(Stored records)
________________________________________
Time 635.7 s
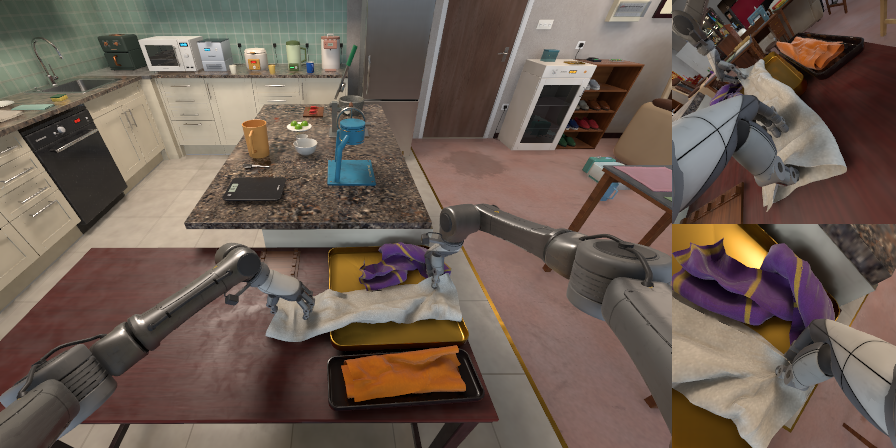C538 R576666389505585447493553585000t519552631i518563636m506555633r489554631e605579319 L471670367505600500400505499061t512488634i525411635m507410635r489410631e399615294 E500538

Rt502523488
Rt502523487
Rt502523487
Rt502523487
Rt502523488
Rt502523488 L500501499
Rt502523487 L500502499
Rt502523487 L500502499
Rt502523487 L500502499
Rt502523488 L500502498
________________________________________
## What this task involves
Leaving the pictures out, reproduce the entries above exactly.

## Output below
Time 635.7 s
C538 R576666389505585447493553585000t519552631i518563636m506555633r489554631e605579319 L471670367505600500400505499061t512488634i525411635m507410635r489410631e399615294 E500538

Rt502523488
Rt502523487
Rt502523487
Rt502523487
Rt502523488
Rt502523488 L500501499
Rt502523487 L500502499
Rt502523487 L500502499
Rt502523487 L500502499
Rt502523488 L500502498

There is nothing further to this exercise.